6. Mme A C a été admise au bénéfice de l'aide juridictionnelle. Par suite, son avocate peut se prévaloir des dispositions de l'article 37 de la loi du 10 juillet 1991 et de l'article L. 761-1 du code de justice administrative. Il y a lieu, dans les circonstances de l'espèce, sous réserve que Me Jarno, avocate de Mme A C renonce à percevoir la somme correspondant à la part contributive de l'État au titre de l'aide juridictionnelle, de mettre à la charge de l'État le versement de la somme de 1 000 euros à Me Jarno.

D E C I D E :

Article 1er : L'arrêté du préfet des Bouches-du-Rhône du 8 octobre 2024 est annulé.

Article 2 : Il est enjoint au préfet des Bouches-du-Rhône de délivrer à Mme A C un titre de séjour portant la mention " vie privée et familiale " dans le délai d'un mois à compter de la notification du présent jugement.

Article 3 : L'Etat versera à Me Jarno, avocate de M. A C, une somme de 1 000 euros en application des dispositions combinées de l'article 37 de la loi du 10 juillet 1991 et de l'article L. 761-1 du code de justice administrative, sous réserve de sa renonciation à percevoir la part contributive de l'Etat.

Article 4 : Le surplus de la requête est rejeté.

Article 5 : Le présent jugement sera notifié à Mme A C et au préfet des Bouches-du-Rhône.
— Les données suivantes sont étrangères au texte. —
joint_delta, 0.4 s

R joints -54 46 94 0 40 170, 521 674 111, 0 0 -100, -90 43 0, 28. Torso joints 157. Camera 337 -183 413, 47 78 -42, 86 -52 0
Copie en sera adressée au ministre de l'intérieur et au procureur de la République près le tribunal judiciaire de Marseille.

Délibéré après l'audience du 3 mars 2025 à laquelle siégeaient :

M. Salvage, président-rapporteur,

M. Cabal, premier conseiller,

Mme Fayard conseillère,

Rendu public par mise à disposition au greffe le 25 mars 2025.

L'assesseur le plus ancien,

Signé

P-Y CABAL

Le président-rapporteur,

Signé

F. SALVAGE

La greffière,

Signé

S. BOUCHUT

La République mande et ordonne au préfet des Bouches-du-Rhône en ce qui le concerne ou à tous commissaires de justice à ce requis en ce qui concerne les voies de droit commun contre les parties privées, de pourvoir à l'exécution de la présente décision.

Pour expédition conforme,

Pour la greffière en chef,

La greffière.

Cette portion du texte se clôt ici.